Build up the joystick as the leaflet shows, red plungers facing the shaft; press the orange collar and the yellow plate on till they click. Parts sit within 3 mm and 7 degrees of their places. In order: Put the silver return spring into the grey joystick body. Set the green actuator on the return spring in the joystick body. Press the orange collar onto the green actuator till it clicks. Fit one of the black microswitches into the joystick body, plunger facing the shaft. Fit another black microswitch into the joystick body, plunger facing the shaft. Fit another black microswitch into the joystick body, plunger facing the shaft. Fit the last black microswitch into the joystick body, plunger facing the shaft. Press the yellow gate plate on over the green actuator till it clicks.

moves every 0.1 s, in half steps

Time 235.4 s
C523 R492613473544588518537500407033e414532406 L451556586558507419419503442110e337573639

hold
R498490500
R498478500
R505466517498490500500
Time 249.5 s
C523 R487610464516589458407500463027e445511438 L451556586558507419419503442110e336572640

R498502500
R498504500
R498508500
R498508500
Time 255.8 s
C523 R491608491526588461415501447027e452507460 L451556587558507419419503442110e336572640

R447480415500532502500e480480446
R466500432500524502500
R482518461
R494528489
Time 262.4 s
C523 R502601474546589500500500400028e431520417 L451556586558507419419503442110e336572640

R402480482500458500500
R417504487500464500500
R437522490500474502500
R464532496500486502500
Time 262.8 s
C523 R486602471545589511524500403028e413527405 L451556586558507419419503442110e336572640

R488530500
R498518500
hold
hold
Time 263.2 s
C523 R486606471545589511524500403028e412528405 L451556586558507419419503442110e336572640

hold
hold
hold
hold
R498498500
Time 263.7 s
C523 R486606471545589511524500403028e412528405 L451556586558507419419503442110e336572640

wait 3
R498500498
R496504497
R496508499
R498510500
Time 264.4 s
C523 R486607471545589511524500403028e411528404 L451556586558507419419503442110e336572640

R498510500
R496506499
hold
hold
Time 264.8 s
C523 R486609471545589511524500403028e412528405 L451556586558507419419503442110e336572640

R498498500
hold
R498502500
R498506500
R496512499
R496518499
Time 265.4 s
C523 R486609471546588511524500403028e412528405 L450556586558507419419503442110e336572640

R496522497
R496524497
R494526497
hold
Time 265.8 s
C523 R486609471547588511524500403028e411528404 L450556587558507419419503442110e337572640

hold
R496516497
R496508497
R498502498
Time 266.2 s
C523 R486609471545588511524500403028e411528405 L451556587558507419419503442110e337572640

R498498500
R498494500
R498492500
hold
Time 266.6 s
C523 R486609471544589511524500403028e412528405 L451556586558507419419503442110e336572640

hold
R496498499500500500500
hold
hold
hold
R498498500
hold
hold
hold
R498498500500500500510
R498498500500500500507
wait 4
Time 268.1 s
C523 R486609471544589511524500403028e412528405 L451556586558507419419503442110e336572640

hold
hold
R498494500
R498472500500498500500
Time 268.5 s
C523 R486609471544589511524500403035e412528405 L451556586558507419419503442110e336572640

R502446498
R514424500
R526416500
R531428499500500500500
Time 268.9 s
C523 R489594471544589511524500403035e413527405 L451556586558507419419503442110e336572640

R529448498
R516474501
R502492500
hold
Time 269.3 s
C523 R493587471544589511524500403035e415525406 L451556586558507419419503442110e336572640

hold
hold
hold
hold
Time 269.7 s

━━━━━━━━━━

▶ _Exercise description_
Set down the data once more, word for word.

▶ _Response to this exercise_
Build up the joystick as the leaflet shows, red plungers facing the shaft; press the orange collar and the yellow plate on till they click. Parts sit within 3 mm and 7 degrees of their places. In order: Put the silver return spring into the grey joystick body. Set the green actuator on the return spring in the joystick body. Press the orange collar onto the green actuator till it clicks. Fit one of the black microswitches into the joystick body, plunger facing the shaft. Fit another black microswitch into the joystick body, plunger facing the shaft. Fit another black microswitch into the joystick body, plunger facing the shaft. Fit the last black microswitch into the joystick body, plunger facing the shaft. Press the yellow gate plate on over the green actuator till it clicks.

moves every 0.1 s, in half steps

Time 235.4 s
C523 R492613473544588518537500407033e414532406 L451556586558507419419503442110e337573639

hold
R498490500
R498478500
R505466517498490500500
Time 249.5 s
C523 R487610464516589458407500463027e445511438 L451556586558507419419503442110e336572640

R498502500
R498504500
R498508500
R498508500
Time 255.8 s
C523 R491608491526588461415501447027e452507460 L451556587558507419419503442110e336572640

R447480415500532502500e480480446
R466500432500524502500
R482518461
R494528489
Time 262.4 s
C523 R502601474546589500500500400028e431520417 L451556586558507419419503442110e336572640

R402480482500458500500
R417504487500464500500
R437522490500474502500
R464532496500486502500
Time 262.8 s
C523 R486602471545589511524500403028e413527405 L451556586558507419419503442110e336572640

R488530500
R498518500
hold
hold
Time 263.2 s
C523 R486606471545589511524500403028e412528405 L451556586558507419419503442110e336572640

hold
hold
hold
hold
R498498500
Time 263.7 s
C523 R486606471545589511524500403028e412528405 L451556586558507419419503442110e336572640

wait 3
R498500498
R496504497
R496508499
R498510500
Time 264.4 s
C523 R486607471545589511524500403028e411528404 L451556586558507419419503442110e336572640

R498510500
R496506499
hold
hold
Time 264.8 s
C523 R486609471545589511524500403028e412528405 L451556586558507419419503442110e336572640

R498498500
hold
R498502500
R498506500
R496512499
R496518499
Time 265.4 s
C523 R486609471546588511524500403028e412528405 L450556586558507419419503442110e336572640

R496522497
R496524497
R494526497
hold
Time 265.8 s
C523 R486609471547588511524500403028e411528404 L450556587558507419419503442110e337572640

hold
R496516497
R496508497
R498502498
Time 266.2 s
C523 R486609471545588511524500403028e411528405 L451556587558507419419503442110e337572640

R498498500
R498494500
R498492500
hold
Time 266.6 s
C523 R486609471544589511524500403028e412528405 L451556586558507419419503442110e336572640

hold
R496498499500500500500
hold
hold
hold
R498498500
hold
hold
hold
R498498500500500500510
R498498500500500500507
wait 4
Time 268.1 s
C523 R486609471544589511524500403028e412528405 L451556586558507419419503442110e336572640

hold
hold
R498494500
R498472500500498500500
Time 268.5 s
C523 R486609471544589511524500403035e412528405 L451556586558507419419503442110e336572640

R502446498
R514424500
R526416500
R531428499500500500500
Time 268.9 s
C523 R489594471544589511524500403035e413527405 L451556586558507419419503442110e336572640

R529448498
R516474501
R502492500
hold
Time 269.3 s
C523 R493587471544589511524500403035e415525406 L451556586558507419419503442110e336572640

hold
hold
hold
hold
Time 269.7 s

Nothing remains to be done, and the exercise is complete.